Mi mamá había venido también en ese viaje…
Tenía aproximadamente diez
meses cuando en brazos de abuelita, llegó a Argentina: el único país que
conoció.
Aquí la esperaba su padre,
que había venido meses antes.
Aquí viviría el resto de su
vida, casi toda, amando esta tierra como “su Patria”, honrando a España como “su
Origen”.
Fue un enigma cuando pude
leer en mi partida de nacimiento, “hija de madre española”.
-¿Por qué sos española mamá?
-Porque nací en España.
-¿Y dónde está España?
-Muy lejos…
Luego me enseñaría en un
mapa, donde estaba España.
-¿Más allá del mar?
-Sí hija, más lejos…
¡Y yo que por entonces creía
que el mundo terminaba después de un alambrado que imaginaba al final del mar!
-¿Y dónde naciste?
-En Trabazos.
-Dónde es?
-Este punto en el mapa.
Tan lejos…
Era tan lejos, tan
inalcanzable, que mamá y abuelita nunca pensaron en volver.
Mi mamá, como mi abuelita,
agradecían el cobijo de esta tierra.
Mi mamá, como mi abuelita,
siempre honraron a España, su país natal.
Mi mamá, como mi abuelita,
se conformaban con muy poco.
Mi mamá, como mi abuelita,
sintieron que éste era su lugar en el mundo.
Mi mamá y mi abuelita, me
enseñaron a sentir el orgullo de ser argentina.
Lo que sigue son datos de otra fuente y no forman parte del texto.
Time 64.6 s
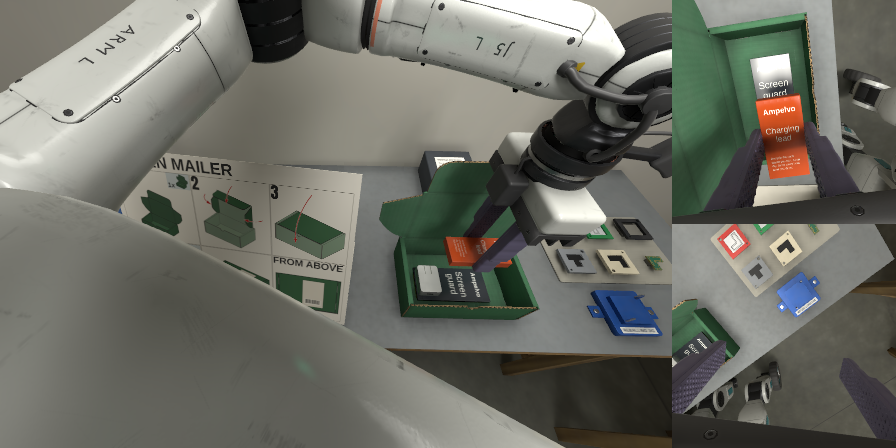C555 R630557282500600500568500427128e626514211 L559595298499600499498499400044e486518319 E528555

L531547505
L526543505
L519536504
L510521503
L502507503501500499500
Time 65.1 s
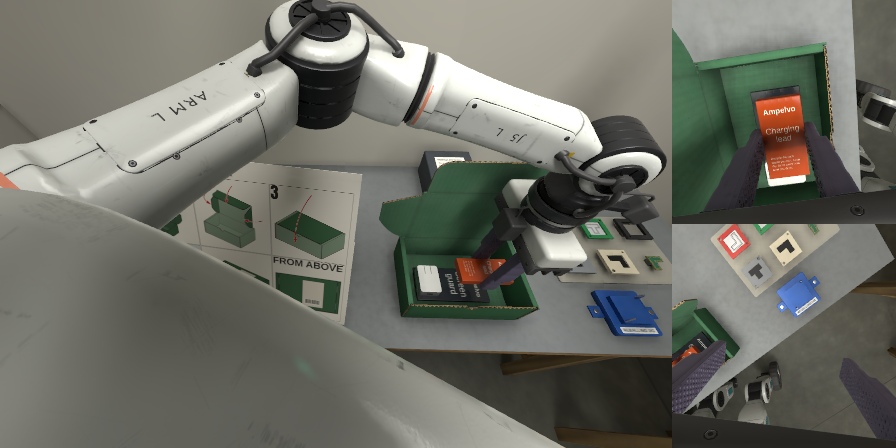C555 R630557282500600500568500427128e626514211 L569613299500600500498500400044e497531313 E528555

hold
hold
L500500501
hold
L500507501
Por mi mamá y mi abuelita,
siempre quise conocer España.
España, más allá del mar…
Y en España, un lugar soñado
llamado Trabazos…
Soñar no cuesta nada…
El viaje de mis sueños…
-Mamá, ¿cuándo vas a ir a
España? Era una pregunta muy frecuente por parte de mis hijos…
-Veremos… Contestaba yo,
como prolongando ese sentimiento tan cercano a lo imposible tantas veces
percibido.
-Mamá, ¿qué esperas para ir
a España?
-Mamá, ¿ya decidiste cuándo
vas a España? Repetían.
Y creo que de tanto escuchar
la pregunta, empecé a darme cuenta que el océano no era un obstáculo, sino el
camino.
-Si querés ir a España, ¡yo
te acompaño! Me dijo un día, mi compañero de la vida.
El viaje estaba decidido.
¡España, allá vamos!
-¿Adónde te vas de viaje? Me
preguntaban.
-A conocer el pueblito de
España donde nació mi mamá. Era siempre mi respuesta. Trabazos era el destino,
lo demás sólo caminos para llegar hasta allí.
La fecha elegida fue
septiembre, hacia fines del verano en el hemisferio norte.
Los días transcurrían llenos
de emociones. Itinerarios, vuelos, y la palpable y creciente sensación de
plenitud, marchando hacia un destino que sentía cada vez más cerca.
Estaba, -con el entusiasmo
de toda la familia- armando, nada menos que el viaje a mis raíces.
Todos alrededor cuidando los
detalles, averiguando datos, contactos, nombres.
Y esa parte de la historia
de la que tan poco sabíamos, iba adquiriendo el tono de misterio en el que
aparecían mil preguntas cada vez más ansiosas de encontrar respuestas.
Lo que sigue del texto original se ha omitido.